1.1.3. DESCRIPCIÓN DEL PROBLEMA

The claim that friendships are a vital component of well-being has a long history taking us at least back to Aristotle, who calls friendship the “greatest of external goods . . . without whom no one would choose to live, though he had all other goods” (Aristotle, 2009, pp. 114, 92). Friendship, according to Aristotle, “creates a context or arena for the expression of virtue, and ultimately for happiness” (Sherman, 1989, pp. 127–128). Kaliarnta (2016, pp. 2-3) summarizes Aristotle’s account of friendship by describing the three forms Aristotle distinguished:

1. friendships of utility, based on certain advantages that one can attain from one’s friend

2. friendships of pleasure where the main motivation for continuing the friendship is the pleasure we get from our friend’s company, and finally

3. virtue friendship, which is based on mutual admiration of your friend’s character and the sharing of values

with virtue friendship being the highest form that can be reached, where critics such as Cocking and Matthews claim that this latter form is unattain- able in CM friendships (Kaliarnta, 2016, p. 2).

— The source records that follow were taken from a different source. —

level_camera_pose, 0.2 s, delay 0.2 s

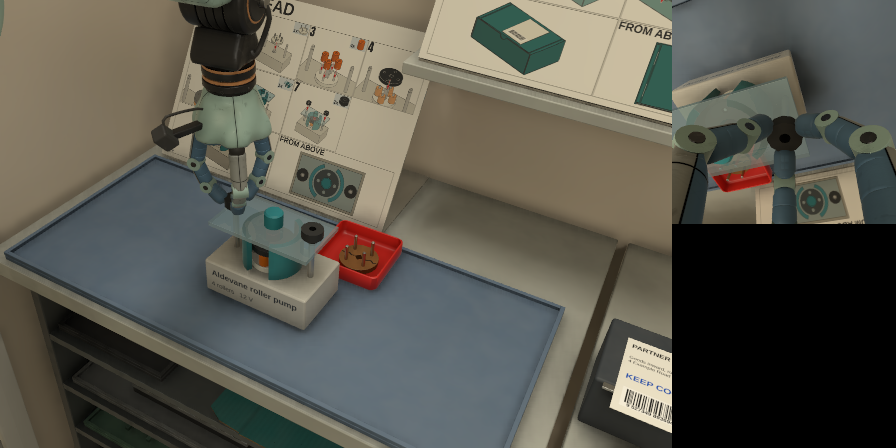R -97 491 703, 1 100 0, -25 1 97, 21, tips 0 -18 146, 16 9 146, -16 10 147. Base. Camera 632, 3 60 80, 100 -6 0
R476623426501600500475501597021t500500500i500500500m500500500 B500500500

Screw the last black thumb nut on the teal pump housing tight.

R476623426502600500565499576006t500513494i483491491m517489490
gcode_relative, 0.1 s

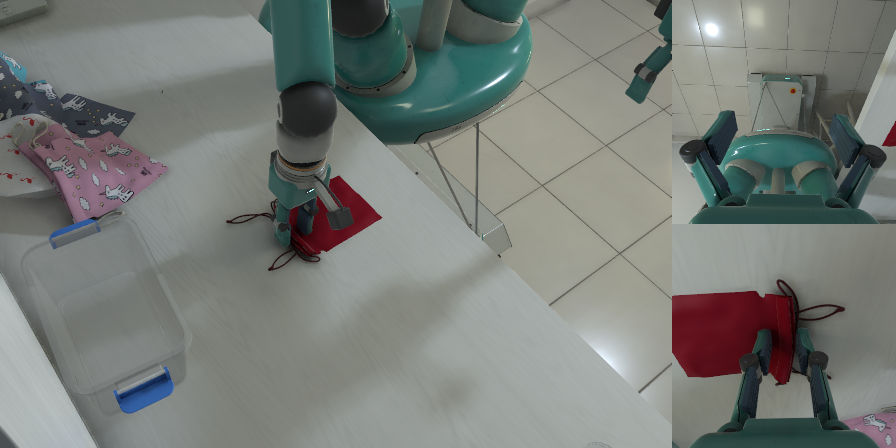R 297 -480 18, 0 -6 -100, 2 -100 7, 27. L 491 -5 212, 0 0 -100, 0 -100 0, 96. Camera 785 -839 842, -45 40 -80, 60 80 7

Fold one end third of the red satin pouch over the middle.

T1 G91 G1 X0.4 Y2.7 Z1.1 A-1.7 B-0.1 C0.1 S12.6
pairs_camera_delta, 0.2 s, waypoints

There is ample research showing different aspects of being social, having friends, or belonging to community and its positive effect on subjective well-being. Diener and Seligman (2002, p. 81) for example call friendships a near-necessary component of well-being. Demır and Weitekamp (2006) show a strong correlation between best-friendship quality and happiness. Fowler and Christakis (2008) shows a dependency relationship between your happiness and the happiness of others with whom you are connected. Adams, Santo, and Bukowski (2011) talks about a reversed, but equally important phenomenon, that having a best friend could negate the effects of negative life experiences, or even of protecting against physical decline at older age (Avlund, Lund, Holstein, & Due, 2004); Helliwell and Putnam claim a “robust relationship between ties to friends and happiness/life satisfaction” (Helliwell & Putnam, 2004, p. 1435). This robustness does not translate into universality of course; Li and Kanazawa for example finds a negative correlation for high-IQ persons between frequency of contact with friends and life satisfaction (Li & Kanazawa, 2016, pp. 13-14). But most of the population seems to benefit from contact with friends.

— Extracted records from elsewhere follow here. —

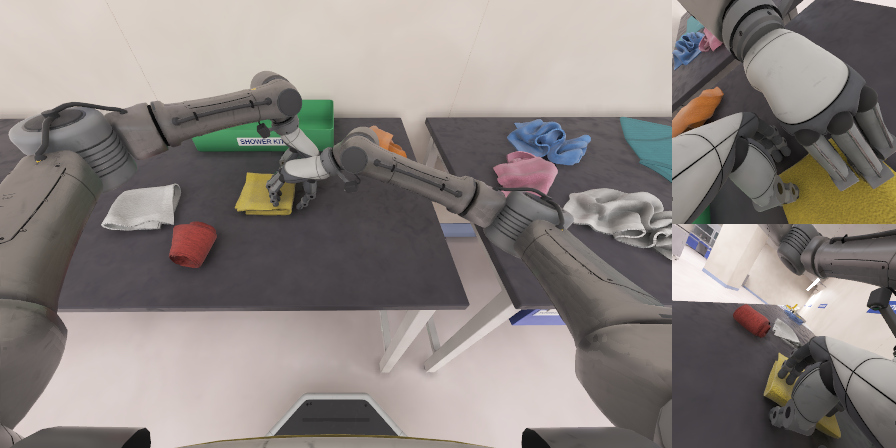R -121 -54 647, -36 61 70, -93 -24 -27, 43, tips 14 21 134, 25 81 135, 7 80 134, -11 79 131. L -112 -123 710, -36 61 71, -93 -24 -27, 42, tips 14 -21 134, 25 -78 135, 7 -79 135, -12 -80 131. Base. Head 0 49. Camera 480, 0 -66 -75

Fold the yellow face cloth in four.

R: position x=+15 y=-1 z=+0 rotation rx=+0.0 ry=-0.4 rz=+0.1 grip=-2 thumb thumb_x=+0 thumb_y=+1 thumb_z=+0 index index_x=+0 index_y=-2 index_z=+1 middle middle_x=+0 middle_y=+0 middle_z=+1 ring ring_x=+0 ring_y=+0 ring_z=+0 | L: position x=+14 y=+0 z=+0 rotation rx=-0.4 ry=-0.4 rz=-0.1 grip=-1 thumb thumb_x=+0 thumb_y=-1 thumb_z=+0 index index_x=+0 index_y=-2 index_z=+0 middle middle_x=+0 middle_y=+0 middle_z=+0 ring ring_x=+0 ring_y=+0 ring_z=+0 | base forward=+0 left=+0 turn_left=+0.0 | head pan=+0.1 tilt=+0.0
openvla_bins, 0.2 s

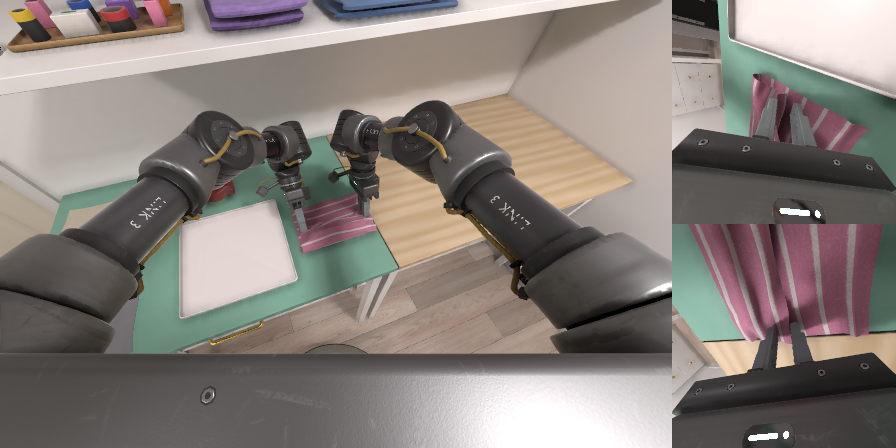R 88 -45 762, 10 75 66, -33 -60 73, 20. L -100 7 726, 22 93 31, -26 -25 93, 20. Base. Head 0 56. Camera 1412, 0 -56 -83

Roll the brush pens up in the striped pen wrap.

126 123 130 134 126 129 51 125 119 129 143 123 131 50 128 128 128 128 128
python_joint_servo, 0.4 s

Given that friendship is so vital to well-being, it is not surprising that objections such as those of Cocking and Matthews (2000) are raised when it appears that the concept could be harmed by something like technological mediation. This section will outline some of the research on the importance of friendship for well-being, and canvas the common criticisms on the harmful effects of mediated relationships.

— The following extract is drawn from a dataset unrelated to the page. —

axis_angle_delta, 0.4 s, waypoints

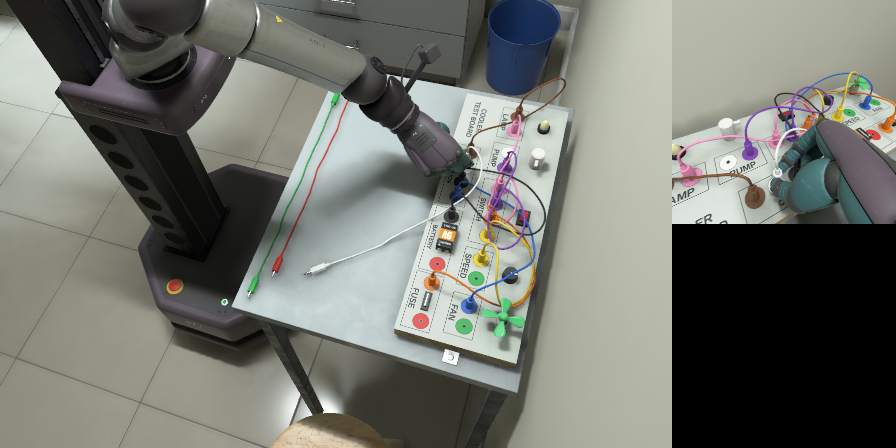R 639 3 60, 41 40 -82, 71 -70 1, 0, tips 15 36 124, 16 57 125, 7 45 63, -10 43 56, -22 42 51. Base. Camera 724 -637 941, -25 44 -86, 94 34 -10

The claim underlying many of these objections is that the Aristotelian ideal of friendship is claimed to be incompatible with technological me- diation of online friendships, usually related to the worry about cues filtered out (CFO) discussed in section 1.2.1. If Kagan and Nozick are correct, it would not matter whether such friendships could offer the same phenomenological “feel” on the relevant aspects of friendships. The computer-mediation would filter out so many cues, that it would always be a meagre simile of having friendships. This is what Cocking and Matthews (2000) argue. On-line friendships are said to be “likely more limited than friendships supported by physical proximity . . . Because on-line friends are not embedded in the same day-to-day environment, they will be less likely to understand the context . . . rendering support less applicable. . . . The interpersonal communication applications currently prevalent on the Internet are either neutral toward strong ties or tend to undercut rather than promote them” (R. Kraut et al., 1998, p. 1030). Rheingold speaks of the “ontological untrustworthiness of cyberspace . . . the lack of body language and facial expression” (Rheingold, 2000, p. 177) where the enrichment of communication through “a raised eyebrow or a playful tone of voice” (Rheingold, 2000, p. 177) is simply missing from the on- line vocabulary. Dreyfus (2009, p. 69) argues we can only trust what we can experience fully, and that mediated experience should perhaps not be trusted, as the mediation makes it too easy to keep commitments fleeting as there is little risk of confrontation when one of the “friends” chooses to withdraw (temporarily or permanently) into anonymity when interest wanes or conflict potentially arises (Dreyfus, 2009, p. 87). McFall (2012, p. 224) argues that mediated experience is structurally meager even when both friends try, as a mediated conversation is more like a description of events than a picture of events, and too much interpretation goes into the description to ever offer a true picture of the other; this extra layer of interpretation-filtering means your friend never experiences you fully, only your description of yourself. And Mesch and Talmud find that “friendships originated in the Internet are perceived as less close and supportive because . . . online friends are involved in less joint activities and less topics of discussion” (Mesch & Talmud, 2006, p. 147).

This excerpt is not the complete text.